SIMD-0253: Restrict TFM Bidspace

proposals/0253-restrict-tfm-bidspace.md

@@ -0,0 +1,356 @@
+---
+simd: '0253'
+title: Restrict Transaction Fee Market Bid Space
+authors:
+ - Ajayi-Peters Oluwafikunmi (Eclipse)
+category: Standard
+type: Interface
+status: Draft
+created: 2024-12-20
+feature: (fill in with feature tracking issues once accepted)
+supersedes:
+extends:
+---
+
+## Summary
+
+This proposal makes breaking changes to the RPC API, introduces a fee
+controller, and defines target (per block and per account) Compute Unit (CU)

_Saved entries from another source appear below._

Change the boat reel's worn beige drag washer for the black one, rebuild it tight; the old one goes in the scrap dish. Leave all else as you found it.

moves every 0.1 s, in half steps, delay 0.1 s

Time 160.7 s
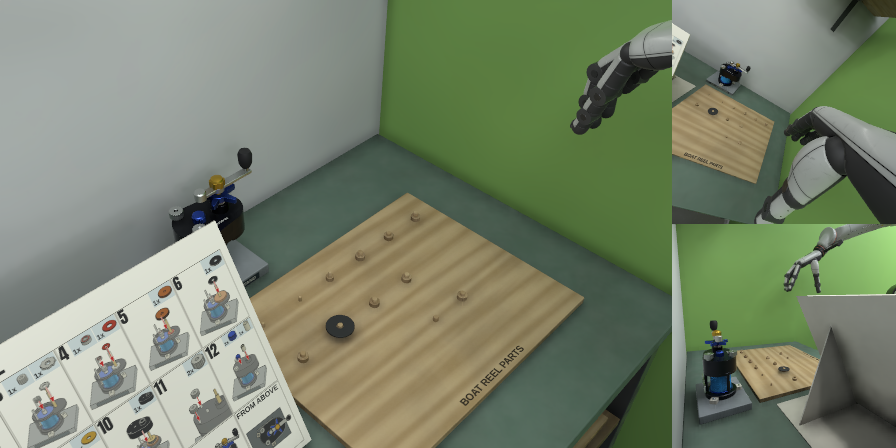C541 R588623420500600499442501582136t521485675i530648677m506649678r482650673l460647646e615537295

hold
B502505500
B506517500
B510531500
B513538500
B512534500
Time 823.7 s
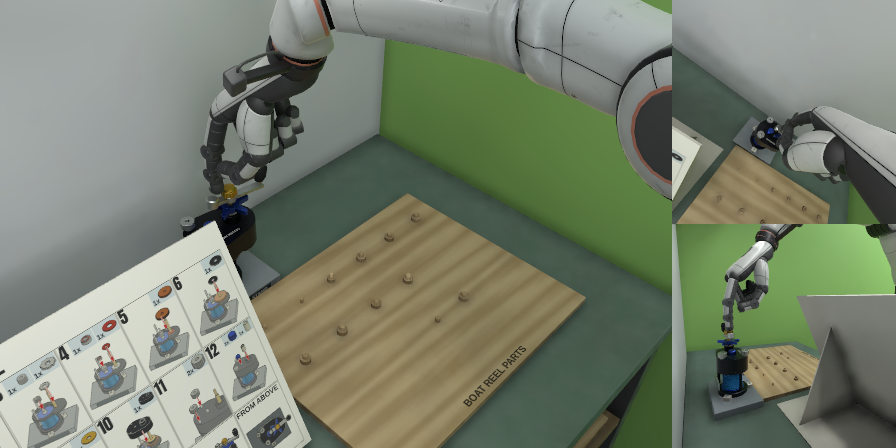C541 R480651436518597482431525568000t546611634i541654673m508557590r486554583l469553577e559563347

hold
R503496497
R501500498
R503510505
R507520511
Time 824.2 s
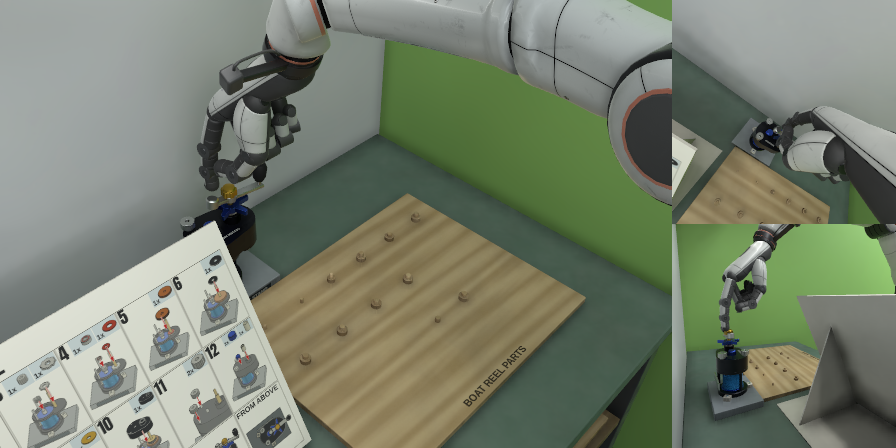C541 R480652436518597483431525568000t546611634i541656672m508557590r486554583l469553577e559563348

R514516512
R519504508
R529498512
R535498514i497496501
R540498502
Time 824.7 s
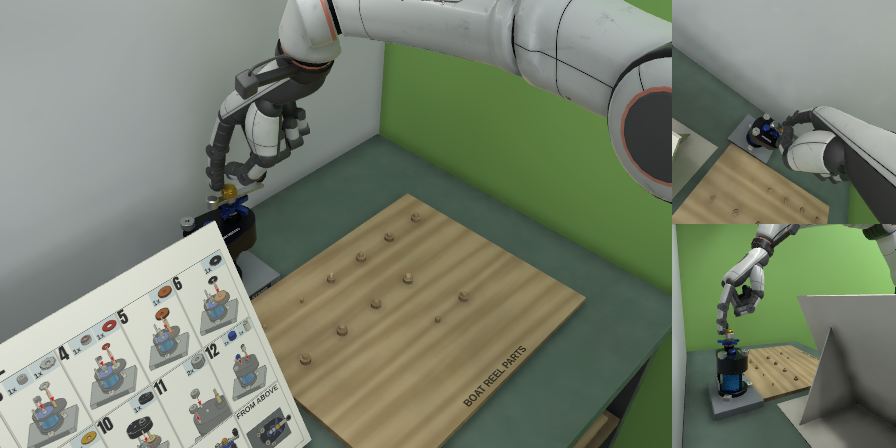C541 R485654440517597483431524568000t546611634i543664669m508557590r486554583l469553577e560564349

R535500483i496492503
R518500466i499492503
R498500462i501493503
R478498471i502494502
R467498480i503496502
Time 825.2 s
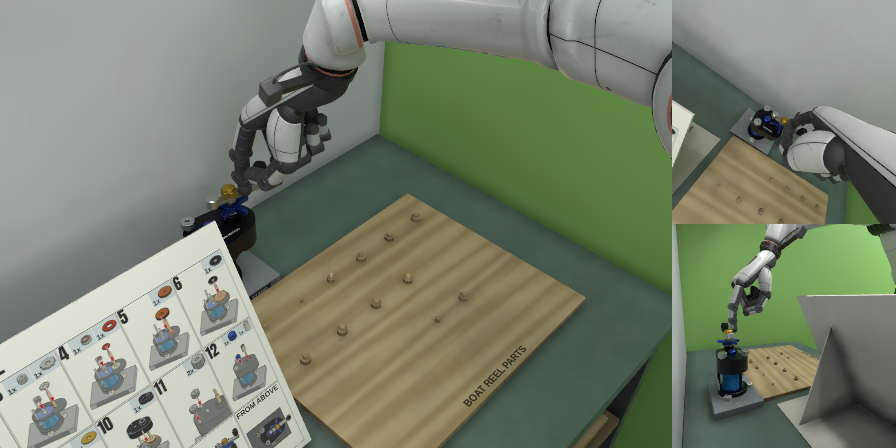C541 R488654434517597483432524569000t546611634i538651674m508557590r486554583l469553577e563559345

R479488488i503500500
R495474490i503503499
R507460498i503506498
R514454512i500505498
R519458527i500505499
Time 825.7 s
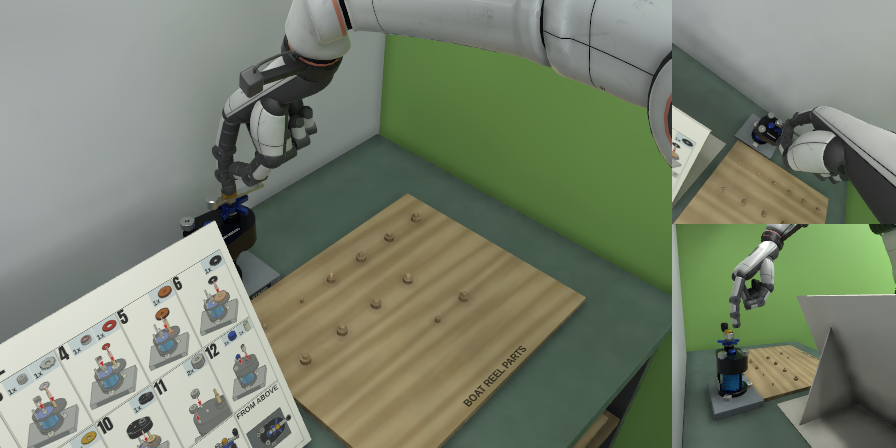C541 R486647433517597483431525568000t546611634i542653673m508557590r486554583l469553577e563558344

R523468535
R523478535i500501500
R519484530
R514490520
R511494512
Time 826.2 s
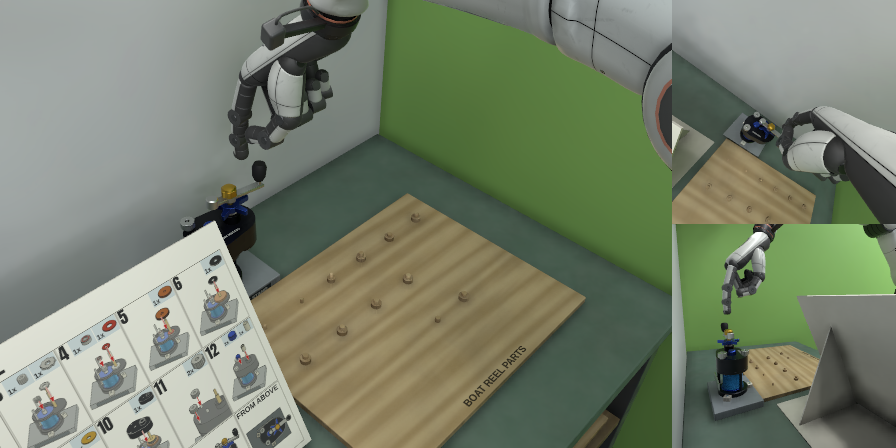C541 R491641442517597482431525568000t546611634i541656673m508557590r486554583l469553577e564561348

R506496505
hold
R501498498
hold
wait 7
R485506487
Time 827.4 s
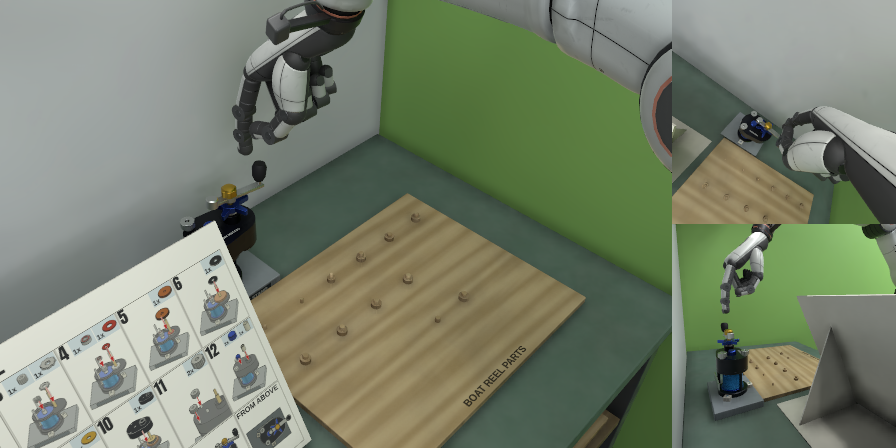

+utilization values that are distinct from the maximum CU utilization values to
+improve the end user fee-paying and inclusion UX.
+
+Notably, the design of the mechanism is such that there is no additional
+overhead on voting nodes, and it will always maximize block space utilization.
+
+## Motivation
+
+The vast majority of Solana transactions currently overpay for inclusion because
+there is little guidance on how much they need to pay. Another set of
+transactions never made it on-chain because even though they were willing to pay
+the price for inclusion, they were unaware of it. This is bad UX. The UX
+degrades further during periods of high activity, which sees some users
+effectively locked out of the chain. The primary reason for this phenomenon is
+that Solana's current fee market implementation is a pure first-price auction
+(FPA). Extensive research and empirical evidence suggest that this mechanism is
+suboptimal for users; the experience on Solana only further confirms that.
+
+Unfortunately, research also suggests that FPAs are the only credible static TFM
+with potentially "byzantine" auctioneers, which means they are inevitable in
+permissionless blockchains. Fortunately, extensive research has been conducted
+on how to mitigate the mechanism's externalities, and restricting the auction
+bid space is the only method known to work.
+
+EIP-1559 is an implementation of a restricted bid space, but it comes with its
+own problems, including extreme underutilization of network resources (the max
+block size is twice as large as the target) and block space (when the base fee
+is too high, transactions are dropped even if there is space for them).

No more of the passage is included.